Sí: pero mandó veinte años, y aunque renunciaba una y otra vez
al mando, siempre volvía a él, y lo ejercía de modo dictatorial.
Eso era lo que veían los septembrinos que quisieron asesinarlo en
1828: la forma militar de su dictadura, y no los propósitos, por
muy altruistas y civilistas que fueran, de esa dictadura. Veían la
tiranía.
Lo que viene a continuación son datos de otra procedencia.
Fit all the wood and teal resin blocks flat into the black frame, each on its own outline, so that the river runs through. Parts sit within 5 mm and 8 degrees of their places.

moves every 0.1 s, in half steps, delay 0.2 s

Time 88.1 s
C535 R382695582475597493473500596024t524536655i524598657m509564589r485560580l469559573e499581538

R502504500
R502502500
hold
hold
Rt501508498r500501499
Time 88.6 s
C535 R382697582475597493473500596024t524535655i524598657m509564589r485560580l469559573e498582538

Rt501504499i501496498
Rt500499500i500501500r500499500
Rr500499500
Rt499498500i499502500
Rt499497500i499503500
Por eso hasta sus amigos se convertían en enemigos: en
Lima, en Bogotá, en Quito, en Caracas. Y por eso también sus
medidas de gobierno, sus decretos, sus proyectos de ley, siempre
bien orientados, solían tener en la práctica efectos insignificantes
o aun contraproducentes. Inclusive su obsesión generosa por la
liberación de los esclavos no vino a cumplirse sino veinte años
después de su muerte, bajo el gobierno —no ya de Colombia,
sino apenas de la república de la Nueva Granada— de uno de sus
generales revoltosos. Más que por los resultados —de los cuales
el único tangible sería la independencia, como él mismo lo
reconoció ante el Congreso de 1830— a Bolívar hay que juzgar-
lo por sus intenciones, cien veces proclamadas en sus escritos.